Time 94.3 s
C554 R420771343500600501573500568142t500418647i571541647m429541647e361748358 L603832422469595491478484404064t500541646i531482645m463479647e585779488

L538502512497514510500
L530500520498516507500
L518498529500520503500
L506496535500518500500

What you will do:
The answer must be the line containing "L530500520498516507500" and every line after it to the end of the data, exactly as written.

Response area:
L530500520498516507500
L518498529500520503500
L506496535500518500500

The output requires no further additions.